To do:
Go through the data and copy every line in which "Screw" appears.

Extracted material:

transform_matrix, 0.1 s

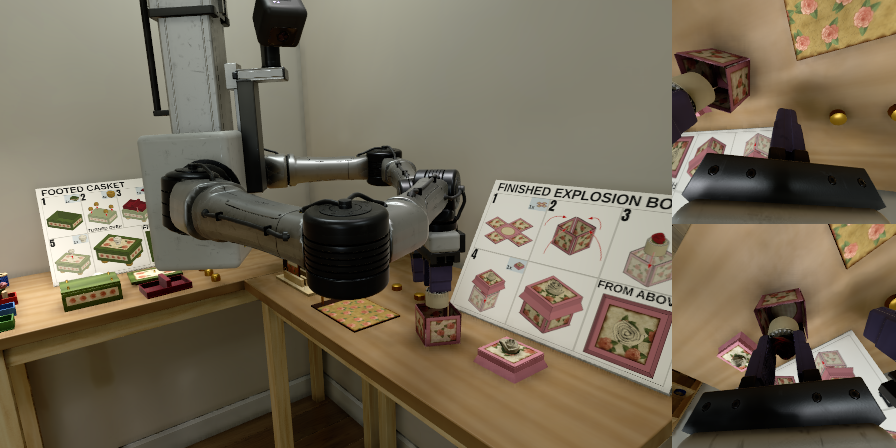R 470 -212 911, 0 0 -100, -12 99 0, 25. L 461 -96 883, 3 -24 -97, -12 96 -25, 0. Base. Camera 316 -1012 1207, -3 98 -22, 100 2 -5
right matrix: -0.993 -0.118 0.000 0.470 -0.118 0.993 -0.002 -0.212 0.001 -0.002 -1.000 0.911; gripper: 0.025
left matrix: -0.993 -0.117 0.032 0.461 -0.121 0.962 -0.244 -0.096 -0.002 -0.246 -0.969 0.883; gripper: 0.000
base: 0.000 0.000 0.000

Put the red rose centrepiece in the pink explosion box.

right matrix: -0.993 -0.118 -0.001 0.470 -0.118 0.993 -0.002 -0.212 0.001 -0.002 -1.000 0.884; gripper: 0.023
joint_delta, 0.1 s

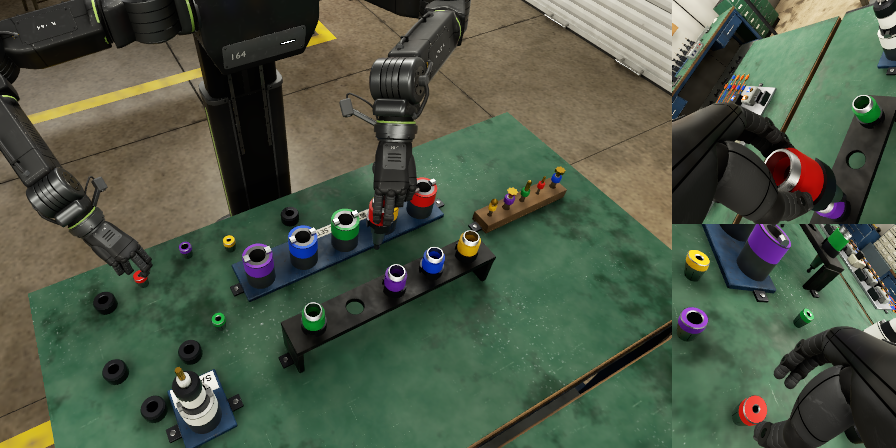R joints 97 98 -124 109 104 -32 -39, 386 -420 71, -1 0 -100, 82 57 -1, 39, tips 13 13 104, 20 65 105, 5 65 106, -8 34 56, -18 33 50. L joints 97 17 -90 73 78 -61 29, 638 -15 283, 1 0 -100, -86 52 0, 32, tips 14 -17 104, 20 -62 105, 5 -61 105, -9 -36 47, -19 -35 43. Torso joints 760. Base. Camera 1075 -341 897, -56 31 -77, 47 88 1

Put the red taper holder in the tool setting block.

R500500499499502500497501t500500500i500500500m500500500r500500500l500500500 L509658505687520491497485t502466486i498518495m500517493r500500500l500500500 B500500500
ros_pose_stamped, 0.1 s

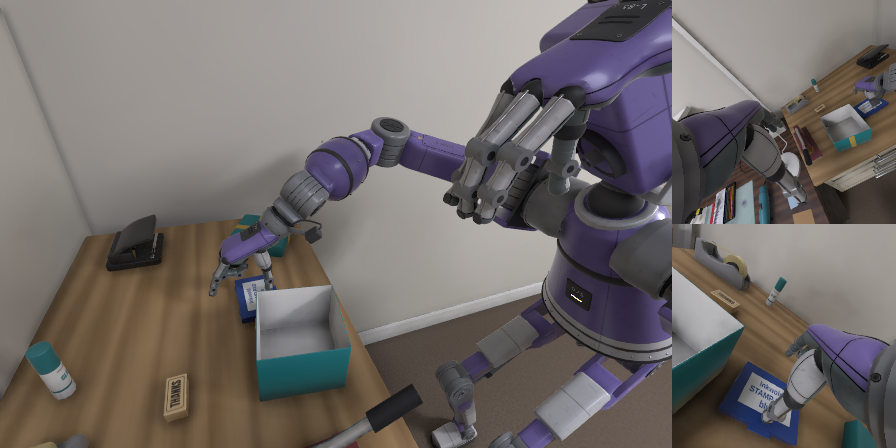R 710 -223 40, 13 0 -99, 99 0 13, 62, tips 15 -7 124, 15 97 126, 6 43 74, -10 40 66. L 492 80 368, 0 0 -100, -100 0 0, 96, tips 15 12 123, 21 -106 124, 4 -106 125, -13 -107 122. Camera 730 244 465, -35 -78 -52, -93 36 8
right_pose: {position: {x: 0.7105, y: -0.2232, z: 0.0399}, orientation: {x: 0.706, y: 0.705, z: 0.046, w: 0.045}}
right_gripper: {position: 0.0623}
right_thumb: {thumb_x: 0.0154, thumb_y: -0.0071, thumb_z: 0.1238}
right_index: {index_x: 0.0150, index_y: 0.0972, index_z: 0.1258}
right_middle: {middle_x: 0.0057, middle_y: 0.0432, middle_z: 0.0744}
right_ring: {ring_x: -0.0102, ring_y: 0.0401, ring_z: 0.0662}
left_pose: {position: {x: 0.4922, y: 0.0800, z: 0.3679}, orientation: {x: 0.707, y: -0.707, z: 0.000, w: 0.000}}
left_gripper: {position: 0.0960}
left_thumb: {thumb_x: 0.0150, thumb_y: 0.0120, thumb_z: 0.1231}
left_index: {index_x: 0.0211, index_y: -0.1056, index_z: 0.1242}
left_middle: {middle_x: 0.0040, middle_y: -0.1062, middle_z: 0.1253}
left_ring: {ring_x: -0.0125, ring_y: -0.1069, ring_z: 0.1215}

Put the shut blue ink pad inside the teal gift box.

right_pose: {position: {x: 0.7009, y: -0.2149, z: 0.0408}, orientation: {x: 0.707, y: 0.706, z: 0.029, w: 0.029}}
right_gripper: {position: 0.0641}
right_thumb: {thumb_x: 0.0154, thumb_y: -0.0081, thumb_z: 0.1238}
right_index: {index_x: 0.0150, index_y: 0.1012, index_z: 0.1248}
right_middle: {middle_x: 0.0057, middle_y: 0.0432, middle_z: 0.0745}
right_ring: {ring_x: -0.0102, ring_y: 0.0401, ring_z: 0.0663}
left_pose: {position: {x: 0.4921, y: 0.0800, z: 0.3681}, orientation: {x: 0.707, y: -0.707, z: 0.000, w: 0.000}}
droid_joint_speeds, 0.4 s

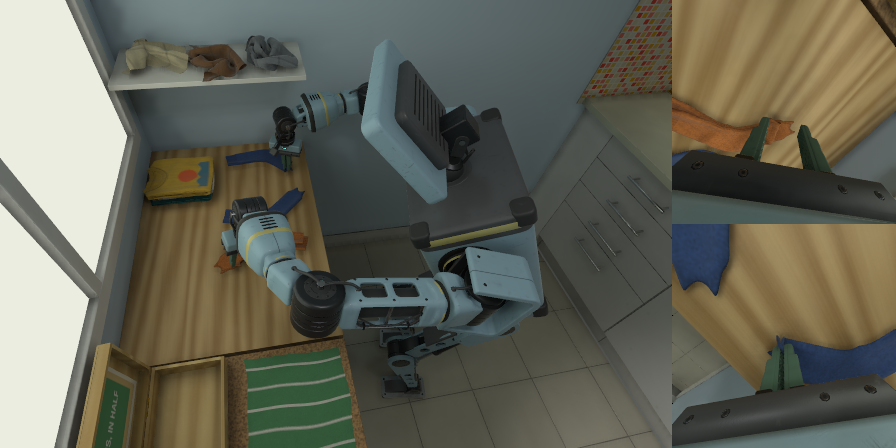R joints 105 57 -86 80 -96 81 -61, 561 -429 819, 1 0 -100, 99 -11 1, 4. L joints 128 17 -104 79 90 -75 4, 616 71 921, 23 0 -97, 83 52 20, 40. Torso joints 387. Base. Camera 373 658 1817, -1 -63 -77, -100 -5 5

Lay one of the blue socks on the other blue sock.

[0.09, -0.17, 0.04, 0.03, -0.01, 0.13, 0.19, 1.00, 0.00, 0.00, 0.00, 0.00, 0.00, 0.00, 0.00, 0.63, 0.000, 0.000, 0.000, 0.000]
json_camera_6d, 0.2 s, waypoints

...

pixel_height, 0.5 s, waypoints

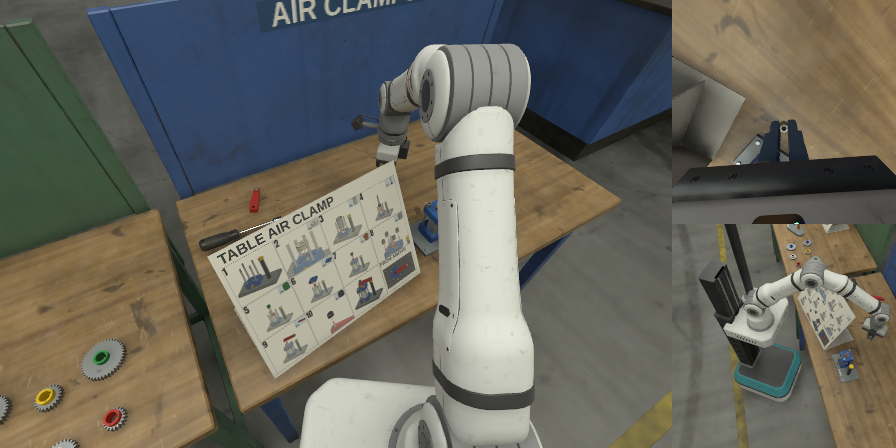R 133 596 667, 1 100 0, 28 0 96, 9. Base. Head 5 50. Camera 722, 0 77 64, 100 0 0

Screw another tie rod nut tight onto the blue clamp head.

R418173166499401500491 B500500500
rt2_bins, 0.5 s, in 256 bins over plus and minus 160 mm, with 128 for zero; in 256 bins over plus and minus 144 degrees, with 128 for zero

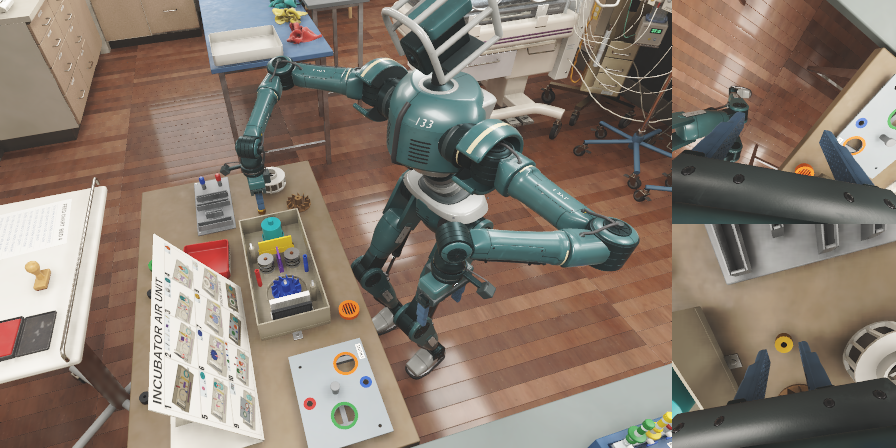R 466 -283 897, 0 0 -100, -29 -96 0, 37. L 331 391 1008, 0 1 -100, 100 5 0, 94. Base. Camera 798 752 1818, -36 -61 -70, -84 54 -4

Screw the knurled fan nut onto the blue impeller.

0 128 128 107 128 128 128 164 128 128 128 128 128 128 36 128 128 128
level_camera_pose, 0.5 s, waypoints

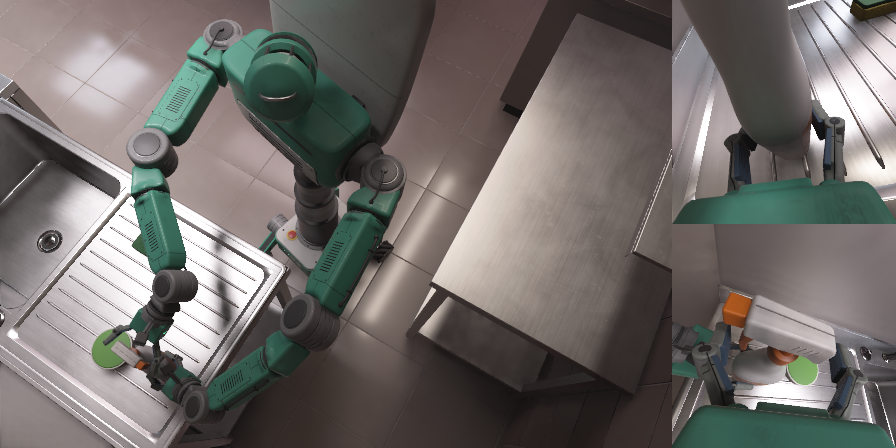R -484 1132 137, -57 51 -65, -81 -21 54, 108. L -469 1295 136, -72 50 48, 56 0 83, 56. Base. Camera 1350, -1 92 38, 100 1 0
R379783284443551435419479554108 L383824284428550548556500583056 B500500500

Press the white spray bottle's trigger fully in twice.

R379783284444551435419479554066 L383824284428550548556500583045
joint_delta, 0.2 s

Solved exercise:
Screw another tie rod nut tight onto the blue clamp head.
Screw the knurled fan nut onto the blue impeller.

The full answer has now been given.